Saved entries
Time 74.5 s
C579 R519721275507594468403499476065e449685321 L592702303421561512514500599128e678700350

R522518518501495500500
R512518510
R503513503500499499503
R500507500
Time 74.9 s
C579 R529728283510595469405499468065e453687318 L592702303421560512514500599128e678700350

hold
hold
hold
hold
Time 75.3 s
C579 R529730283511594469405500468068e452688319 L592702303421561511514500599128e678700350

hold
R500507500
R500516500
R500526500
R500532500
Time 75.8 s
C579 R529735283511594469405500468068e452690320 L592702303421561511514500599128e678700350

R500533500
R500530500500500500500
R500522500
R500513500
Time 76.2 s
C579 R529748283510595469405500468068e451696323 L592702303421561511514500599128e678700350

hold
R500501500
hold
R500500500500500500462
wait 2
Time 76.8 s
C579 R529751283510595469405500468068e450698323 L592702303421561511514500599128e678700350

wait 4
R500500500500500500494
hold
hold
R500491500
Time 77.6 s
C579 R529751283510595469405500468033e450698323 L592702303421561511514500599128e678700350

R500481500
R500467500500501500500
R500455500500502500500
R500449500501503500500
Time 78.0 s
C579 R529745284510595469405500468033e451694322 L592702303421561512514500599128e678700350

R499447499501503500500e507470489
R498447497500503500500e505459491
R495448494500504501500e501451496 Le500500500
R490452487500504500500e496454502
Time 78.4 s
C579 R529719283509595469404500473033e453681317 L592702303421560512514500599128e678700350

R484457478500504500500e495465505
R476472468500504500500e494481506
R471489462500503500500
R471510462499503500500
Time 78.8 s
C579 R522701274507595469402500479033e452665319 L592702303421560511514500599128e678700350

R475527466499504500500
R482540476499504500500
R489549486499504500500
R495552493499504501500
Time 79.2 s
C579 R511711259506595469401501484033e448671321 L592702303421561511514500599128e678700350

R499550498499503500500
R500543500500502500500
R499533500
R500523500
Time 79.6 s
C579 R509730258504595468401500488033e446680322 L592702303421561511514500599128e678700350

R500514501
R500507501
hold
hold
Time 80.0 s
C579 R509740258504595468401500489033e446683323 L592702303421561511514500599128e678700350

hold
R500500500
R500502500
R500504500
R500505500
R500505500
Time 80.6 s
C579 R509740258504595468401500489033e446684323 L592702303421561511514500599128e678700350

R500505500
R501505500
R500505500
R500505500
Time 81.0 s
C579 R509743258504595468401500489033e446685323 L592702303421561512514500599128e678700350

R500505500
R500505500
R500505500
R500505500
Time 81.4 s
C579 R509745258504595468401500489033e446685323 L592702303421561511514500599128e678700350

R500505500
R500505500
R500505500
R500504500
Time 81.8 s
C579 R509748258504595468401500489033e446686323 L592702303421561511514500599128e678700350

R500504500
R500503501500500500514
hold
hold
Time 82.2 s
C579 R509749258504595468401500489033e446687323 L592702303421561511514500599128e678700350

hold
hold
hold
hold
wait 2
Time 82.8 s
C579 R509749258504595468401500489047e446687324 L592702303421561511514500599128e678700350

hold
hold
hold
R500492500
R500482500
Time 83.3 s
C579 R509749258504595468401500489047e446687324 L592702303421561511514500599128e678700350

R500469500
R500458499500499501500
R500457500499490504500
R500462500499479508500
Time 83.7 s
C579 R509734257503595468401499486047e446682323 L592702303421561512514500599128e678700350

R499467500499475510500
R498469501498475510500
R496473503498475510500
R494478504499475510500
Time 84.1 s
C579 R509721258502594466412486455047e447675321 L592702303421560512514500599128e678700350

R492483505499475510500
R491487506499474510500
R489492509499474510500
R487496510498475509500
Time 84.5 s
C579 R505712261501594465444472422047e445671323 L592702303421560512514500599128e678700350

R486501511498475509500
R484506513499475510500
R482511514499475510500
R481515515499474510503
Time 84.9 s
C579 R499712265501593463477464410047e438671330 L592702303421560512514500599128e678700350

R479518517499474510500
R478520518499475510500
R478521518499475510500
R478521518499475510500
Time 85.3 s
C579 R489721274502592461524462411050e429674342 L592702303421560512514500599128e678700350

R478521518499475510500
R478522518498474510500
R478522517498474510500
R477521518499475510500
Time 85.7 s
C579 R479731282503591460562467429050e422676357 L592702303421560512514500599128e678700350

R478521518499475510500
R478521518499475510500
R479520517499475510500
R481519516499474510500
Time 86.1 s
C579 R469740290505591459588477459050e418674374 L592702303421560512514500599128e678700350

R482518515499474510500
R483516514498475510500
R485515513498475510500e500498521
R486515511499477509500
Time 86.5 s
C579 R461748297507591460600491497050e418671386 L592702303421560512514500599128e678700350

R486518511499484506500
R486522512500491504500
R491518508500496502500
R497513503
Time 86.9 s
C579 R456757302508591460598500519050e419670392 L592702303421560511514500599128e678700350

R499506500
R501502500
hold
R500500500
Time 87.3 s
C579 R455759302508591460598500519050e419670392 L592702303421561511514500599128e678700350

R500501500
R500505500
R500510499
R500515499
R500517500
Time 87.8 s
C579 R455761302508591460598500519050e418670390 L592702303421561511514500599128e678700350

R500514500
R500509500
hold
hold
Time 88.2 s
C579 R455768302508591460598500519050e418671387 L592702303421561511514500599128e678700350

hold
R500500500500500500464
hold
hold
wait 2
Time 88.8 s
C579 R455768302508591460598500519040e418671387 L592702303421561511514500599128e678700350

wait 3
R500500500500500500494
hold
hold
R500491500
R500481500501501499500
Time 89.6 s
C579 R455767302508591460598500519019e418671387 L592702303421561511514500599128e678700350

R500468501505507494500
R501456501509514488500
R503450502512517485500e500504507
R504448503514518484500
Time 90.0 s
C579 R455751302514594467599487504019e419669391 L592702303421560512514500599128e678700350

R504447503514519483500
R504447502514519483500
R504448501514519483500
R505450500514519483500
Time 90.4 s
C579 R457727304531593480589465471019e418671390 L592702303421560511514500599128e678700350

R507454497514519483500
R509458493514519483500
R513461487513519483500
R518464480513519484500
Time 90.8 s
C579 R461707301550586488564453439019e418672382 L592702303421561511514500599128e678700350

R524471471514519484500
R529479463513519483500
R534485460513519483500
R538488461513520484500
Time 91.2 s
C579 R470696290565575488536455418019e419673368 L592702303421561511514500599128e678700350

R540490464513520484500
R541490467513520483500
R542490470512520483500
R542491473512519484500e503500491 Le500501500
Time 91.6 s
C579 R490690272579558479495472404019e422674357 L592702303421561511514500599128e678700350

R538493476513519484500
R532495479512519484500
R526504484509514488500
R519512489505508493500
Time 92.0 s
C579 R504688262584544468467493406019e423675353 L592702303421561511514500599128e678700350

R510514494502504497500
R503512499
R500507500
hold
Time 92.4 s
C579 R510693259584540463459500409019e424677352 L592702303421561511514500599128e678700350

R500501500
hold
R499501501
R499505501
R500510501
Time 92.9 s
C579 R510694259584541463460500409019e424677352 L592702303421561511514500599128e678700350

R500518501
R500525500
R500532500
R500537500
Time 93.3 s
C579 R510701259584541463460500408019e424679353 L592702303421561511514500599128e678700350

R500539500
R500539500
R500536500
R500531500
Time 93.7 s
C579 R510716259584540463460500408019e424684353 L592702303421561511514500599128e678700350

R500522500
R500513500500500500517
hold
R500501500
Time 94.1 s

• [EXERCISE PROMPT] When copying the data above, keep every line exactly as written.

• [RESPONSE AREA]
Time 74.5 s
C579 R519721275507594468403499476065e449685321 L592702303421561512514500599128e678700350

R522518518501495500500
R512518510
R503513503500499499503
R500507500
Time 74.9 s
C579 R529728283510595469405499468065e453687318 L592702303421560512514500599128e678700350

hold
hold
hold
hold
Time 75.3 s
C579 R529730283511594469405500468068e452688319 L592702303421561511514500599128e678700350

hold
R500507500
R500516500
R500526500
R500532500
Time 75.8 s
C579 R529735283511594469405500468068e452690320 L592702303421561511514500599128e678700350

R500533500
R500530500500500500500
R500522500
R500513500
Time 76.2 s
C579 R529748283510595469405500468068e451696323 L592702303421561511514500599128e678700350

hold
R500501500
hold
R500500500500500500462
wait 2
Time 76.8 s
C579 R529751283510595469405500468068e450698323 L592702303421561511514500599128e678700350

wait 4
R500500500500500500494
hold
hold
R500491500
Time 77.6 s
C579 R529751283510595469405500468033e450698323 L592702303421561511514500599128e678700350

R500481500
R500467500500501500500
R500455500500502500500
R500449500501503500500
Time 78.0 s
C579 R529745284510595469405500468033e451694322 L592702303421561512514500599128e678700350

R499447499501503500500e507470489
R498447497500503500500e505459491
R495448494500504501500e501451496 Le500500500
R490452487500504500500e496454502
Time 78.4 s
C579 R529719283509595469404500473033e453681317 L592702303421560512514500599128e678700350

R484457478500504500500e495465505
R476472468500504500500e494481506
R471489462500503500500
R471510462499503500500
Time 78.8 s
C579 R522701274507595469402500479033e452665319 L592702303421560511514500599128e678700350

R475527466499504500500
R482540476499504500500
R489549486499504500500
R495552493499504501500
Time 79.2 s
C579 R511711259506595469401501484033e448671321 L592702303421561511514500599128e678700350

R499550498499503500500
R500543500500502500500
R499533500
R500523500
Time 79.6 s
C579 R509730258504595468401500488033e446680322 L592702303421561511514500599128e678700350

R500514501
R500507501
hold
hold
Time 80.0 s
C579 R509740258504595468401500489033e446683323 L592702303421561511514500599128e678700350

hold
R500500500
R500502500
R500504500
R500505500
R500505500
Time 80.6 s
C579 R509740258504595468401500489033e446684323 L592702303421561511514500599128e678700350

R500505500
R501505500
R500505500
R500505500
Time 81.0 s
C579 R509743258504595468401500489033e446685323 L592702303421561512514500599128e678700350

R500505500
R500505500
R500505500
R500505500
Time 81.4 s
C579 R509745258504595468401500489033e446685323 L592702303421561511514500599128e678700350

R500505500
R500505500
R500505500
R500504500
Time 81.8 s
C579 R509748258504595468401500489033e446686323 L592702303421561511514500599128e678700350

R500504500
R500503501500500500514
hold
hold
Time 82.2 s
C579 R509749258504595468401500489033e446687323 L592702303421561511514500599128e678700350

hold
hold
hold
hold
wait 2
Time 82.8 s
C579 R509749258504595468401500489047e446687324 L592702303421561511514500599128e678700350

hold
hold
hold
R500492500
R500482500
Time 83.3 s
C579 R509749258504595468401500489047e446687324 L592702303421561511514500599128e678700350

R500469500
R500458499500499501500
R500457500499490504500
R500462500499479508500
Time 83.7 s
C579 R509734257503595468401499486047e446682323 L592702303421561512514500599128e678700350

R499467500499475510500
R498469501498475510500
R496473503498475510500
R494478504499475510500
Time 84.1 s
C579 R509721258502594466412486455047e447675321 L592702303421560512514500599128e678700350

R492483505499475510500
R491487506499474510500
R489492509499474510500
R487496510498475509500
Time 84.5 s
C579 R505712261501594465444472422047e445671323 L592702303421560512514500599128e678700350

R486501511498475509500
R484506513499475510500
R482511514499475510500
R481515515499474510503
Time 84.9 s
C579 R499712265501593463477464410047e438671330 L592702303421560512514500599128e678700350

R479518517499474510500
R478520518499475510500
R478521518499475510500
R478521518499475510500
Time 85.3 s
C579 R489721274502592461524462411050e429674342 L592702303421560512514500599128e678700350

R478521518499475510500
R478522518498474510500
R478522517498474510500
R477521518499475510500
Time 85.7 s
C579 R479731282503591460562467429050e422676357 L592702303421560512514500599128e678700350

R478521518499475510500
R478521518499475510500
R479520517499475510500
R481519516499474510500
Time 86.1 s
C579 R469740290505591459588477459050e418674374 L592702303421560512514500599128e678700350

R482518515499474510500
R483516514498475510500
R485515513498475510500e500498521
R486515511499477509500
Time 86.5 s
C579 R461748297507591460600491497050e418671386 L592702303421560512514500599128e678700350

R486518511499484506500
R486522512500491504500
R491518508500496502500
R497513503
Time 86.9 s
C579 R456757302508591460598500519050e419670392 L592702303421560511514500599128e678700350

R499506500
R501502500
hold
R500500500
Time 87.3 s
C579 R455759302508591460598500519050e419670392 L592702303421561511514500599128e678700350

R500501500
R500505500
R500510499
R500515499
R500517500
Time 87.8 s
C579 R455761302508591460598500519050e418670390 L592702303421561511514500599128e678700350

R500514500
R500509500
hold
hold
Time 88.2 s
C579 R455768302508591460598500519050e418671387 L592702303421561511514500599128e678700350

hold
R500500500500500500464
hold
hold
wait 2
Time 88.8 s
C579 R455768302508591460598500519040e418671387 L592702303421561511514500599128e678700350

wait 3
R500500500500500500494
hold
hold
R500491500
R500481500501501499500
Time 89.6 s
C579 R455767302508591460598500519019e418671387 L592702303421561511514500599128e678700350

R500468501505507494500
R501456501509514488500
R503450502512517485500e500504507
R504448503514518484500
Time 90.0 s
C579 R455751302514594467599487504019e419669391 L592702303421560512514500599128e678700350

R504447503514519483500
R504447502514519483500
R504448501514519483500
R505450500514519483500
Time 90.4 s
C579 R457727304531593480589465471019e418671390 L592702303421560511514500599128e678700350

R507454497514519483500
R509458493514519483500
R513461487513519483500
R518464480513519484500
Time 90.8 s
C579 R461707301550586488564453439019e418672382 L592702303421561511514500599128e678700350

R524471471514519484500
R529479463513519483500
R534485460513519483500
R538488461513520484500
Time 91.2 s
C579 R470696290565575488536455418019e419673368 L592702303421561511514500599128e678700350

R540490464513520484500
R541490467513520483500
R542490470512520483500
R542491473512519484500e503500491 Le500501500
Time 91.6 s
C579 R490690272579558479495472404019e422674357 L592702303421561511514500599128e678700350

R538493476513519484500
R532495479512519484500
R526504484509514488500
R519512489505508493500
Time 92.0 s
C579 R504688262584544468467493406019e423675353 L592702303421561511514500599128e678700350

R510514494502504497500
R503512499
R500507500
hold
Time 92.4 s
C579 R510693259584540463459500409019e424677352 L592702303421561511514500599128e678700350

R500501500
hold
R499501501
R499505501
R500510501
Time 92.9 s
C579 R510694259584541463460500409019e424677352 L592702303421561511514500599128e678700350

R500518501
R500525500
R500532500
R500537500
Time 93.3 s
C579 R510701259584541463460500408019e424679353 L592702303421561511514500599128e678700350

R500539500
R500539500
R500536500
R500531500
Time 93.7 s
C579 R510716259584540463460500408019e424684353 L592702303421561511514500599128e678700350

R500522500
R500513500500500500517
hold
R500501500
Time 94.1 s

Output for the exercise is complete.